Morales echoed that complaint in a passionate, 20-minute speech, raising questions anew about whether his Bolivarian coalition of nations will block consensus on items before the assembly.
Citing families deprived of water because of warming and drought, and islanders facing the loss of homes from seas rising from global warming, Morales said that if governments move away from strong, mandatory emissions reductions, "then we will be responsible for `ecocide,' which is equivalent to genocide because this would be an affront to mankind as a whole."
This year again, the U.N. talks will fail to produce an overarching deal to slash emissions of global warming gases. From the start, the talks focused instead on reaching agreement in secondary areas under the 193-nation U.N. climate treaty.
Delegates haggled and cajoled in search of compromise on a raft of issues, including whether industrial nations should generate $100 billion a year, or up to six times as much, to help poorer countries cope with global warming.
Setting up such a "green fund" would top the list of accomplishments in Cancun, and late Wednesday, the special climate envoy of host Mexico foresaw success.
"Our expectation is it will be decided at Cancun," said Luis Alfonso de Alba.
Earlier, U.N. Secretary-General Ban Ki-moon, leading a discussion on climate financing, described the fund as "crucial for building trust between the developed and developing world," trust that U.N. officials hope could eventually pave the way to a comprehensive climate deal.
Last year's climate summit in Copenhagen, Denmark, was supposed to have produced a global pact under which richer nations, and possibly some poorer ones, would be required to rein in carbon dioxide and other greenhouse gases emitted by industry, vehicles and agriculture.
That agreement would have succeeded the 1997 Kyoto Protocol, which mandated modest emissions reductions by developed nations that expire in 2012. Alone in the industrial world, the U.S. rejected Kyoto, complaining that emerging economies, such as China and India, should also have taken on obligations.
The 2009 summit produced instead a "Copenhagen Accord" under which the U.S., China and more than 80 other nations made voluntary pledges to reduce emissions, or at least to limit their growth.

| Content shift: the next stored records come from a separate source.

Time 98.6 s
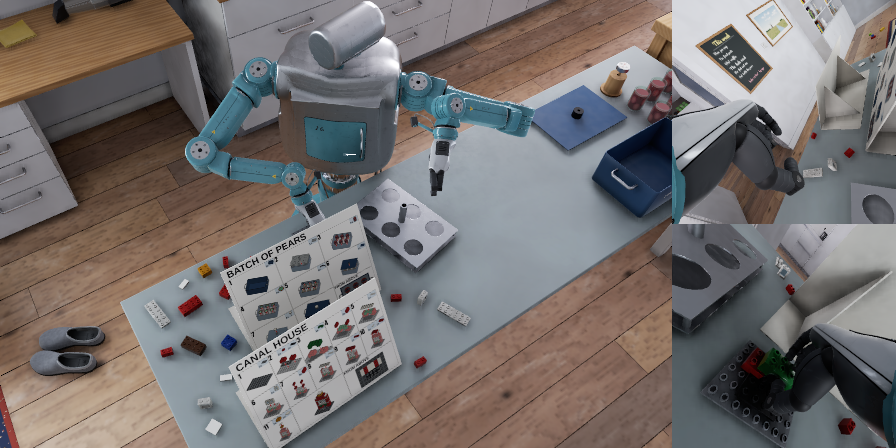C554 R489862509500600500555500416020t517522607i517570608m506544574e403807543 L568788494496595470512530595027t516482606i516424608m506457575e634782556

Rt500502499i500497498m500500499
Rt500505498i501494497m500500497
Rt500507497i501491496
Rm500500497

In a sign of the sensitivity of even voluntary pledges, the U.S. and China are squabbling in Cancun over an effort to "anchor" them in a fresh U.N. document. The Chinese want separate listings to maintain a distinction between developing and developed countries, and the Americans want a single integrated list.
The green fund would help developing nations buy advanced clean-energy technology to reduce their own emissions, and to adapt to climate change, by building seawalls against rising seas, for example, and upgrading farming practices to compensate for shifting rain patterns.
Developing nations view such finance not as aid but as compensation for the looming damage from two centuries of northern industrial emissions. They consider inadequate the goal set in the Copenhagen Accord for the fund, of $100 billion a year by 2020, and propose instead that richer countries commit 1.5 percent of their annual gross domestic product - today roughly $600 billion a year.
Developed nations have resisted such ambitious targets, and also objected to language indicating most of the fund's money should come from direct government contributions.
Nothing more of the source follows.